Дина откинула со лба искрящуюся, аспидно-чёрную прядь волос. Пошевелила тонкими длинными бровями, пристально взглянула на меня. Её эмоции я могла бы охарактеризовать одним словом – любопытство. Ей не было страшно, она не хотела мне угодить или, наоборот, навредить. Она просто интересовалась мной.
– Я вам задаю ещё один вопрос. Вчера вы не просто наблюдали за мной. В ресторане вы чего-то очень испугались. Я затылком, спиной, всем телом чувствовала ваш настороженный, потрясённый, временами сумасшедший взгляд. Вы ведь профессионал; и должно было произойти нечто совершенно невероятное, чтобы вы настолько потеряли контроль над собой. Будьте откровенны, Оксана, если требуете откровенности от меня. Вам легче, потому что ваши слова против вас использоваться не будут. – Дина глубоко затянулась уже второй сигаретой.
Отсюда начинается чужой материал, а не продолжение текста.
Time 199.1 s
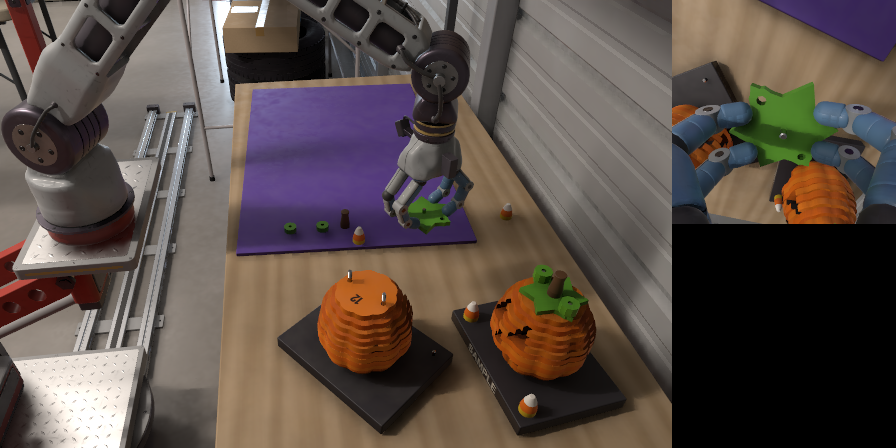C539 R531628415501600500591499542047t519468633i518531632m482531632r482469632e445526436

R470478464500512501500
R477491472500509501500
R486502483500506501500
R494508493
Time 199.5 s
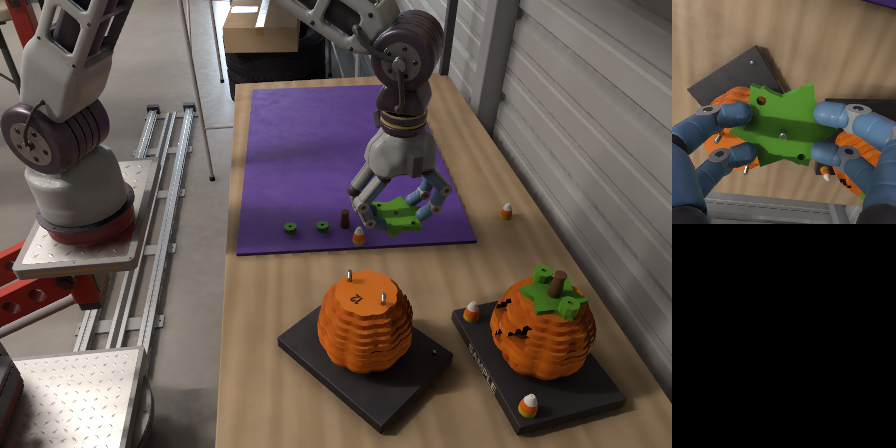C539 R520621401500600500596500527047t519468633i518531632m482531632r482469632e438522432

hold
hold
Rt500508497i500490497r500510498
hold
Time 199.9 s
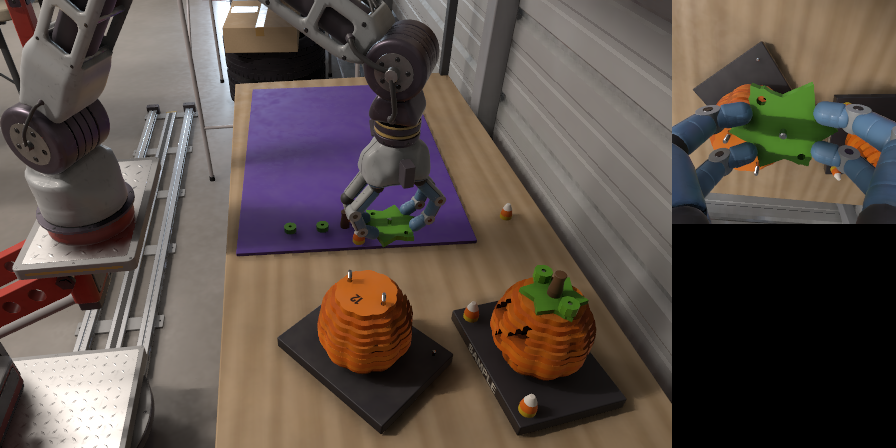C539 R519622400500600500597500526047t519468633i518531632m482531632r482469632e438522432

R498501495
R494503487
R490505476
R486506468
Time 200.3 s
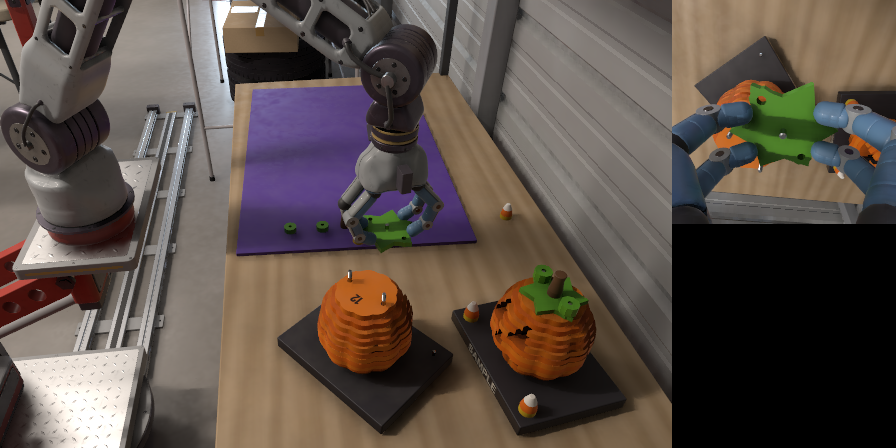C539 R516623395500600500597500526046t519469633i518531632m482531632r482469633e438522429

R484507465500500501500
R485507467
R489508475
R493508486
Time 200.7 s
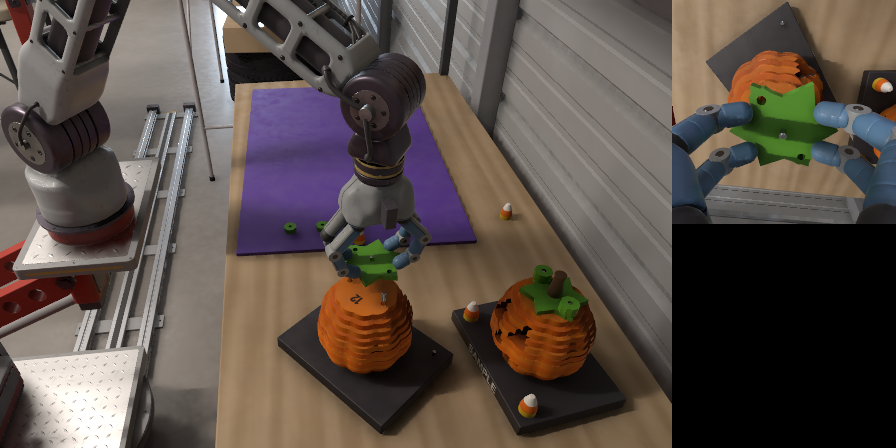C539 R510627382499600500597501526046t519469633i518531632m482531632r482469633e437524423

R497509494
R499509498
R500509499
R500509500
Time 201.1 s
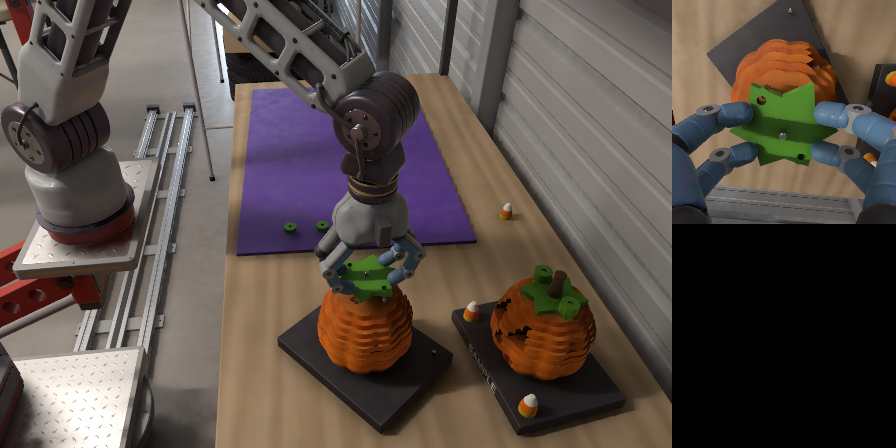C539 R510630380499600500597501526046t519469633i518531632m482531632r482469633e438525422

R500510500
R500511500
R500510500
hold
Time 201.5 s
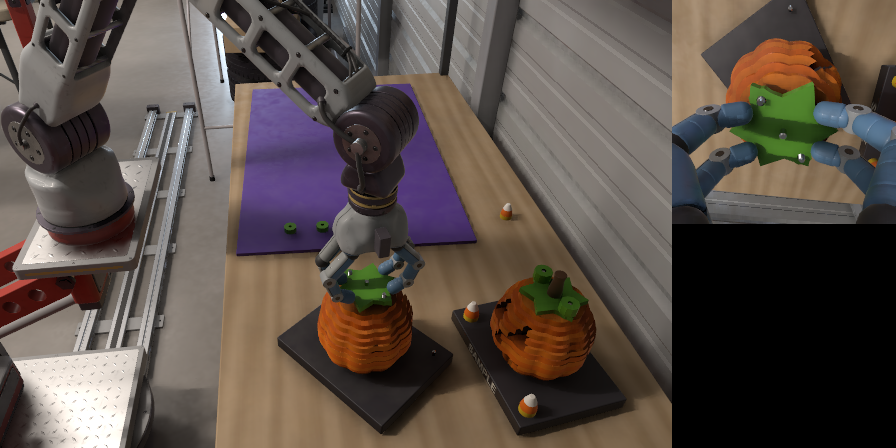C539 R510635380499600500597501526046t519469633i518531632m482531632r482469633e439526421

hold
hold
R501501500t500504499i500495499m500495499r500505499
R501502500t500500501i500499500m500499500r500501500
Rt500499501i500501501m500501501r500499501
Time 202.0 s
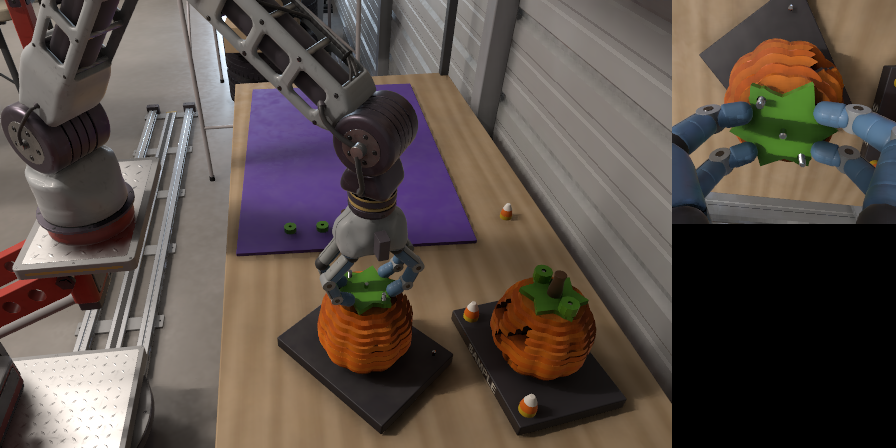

– Вы – женщина, вы – мать… – Я почувствовала, что мне не хватает воздуха, а горло стиснула огромная горячая рука. – Были матерью, – поправилась я, и Дина вздрогнула, прикусила нижнюю губу, но смолчала. – И вы, вероятно, сможете представить, что чувствовала я, когда видела рядом с вами в ресторане своего первого мужчину, к тому же отца моей маленькой дочки…
– Неужели?! – Дина утратила свою холодность, и саркастическая усмешка пропала из её глаз. – Антарес был вашим первым мужчиной?.. И у вас родился ребёнок?! Вот это да, никогда бы не подумала!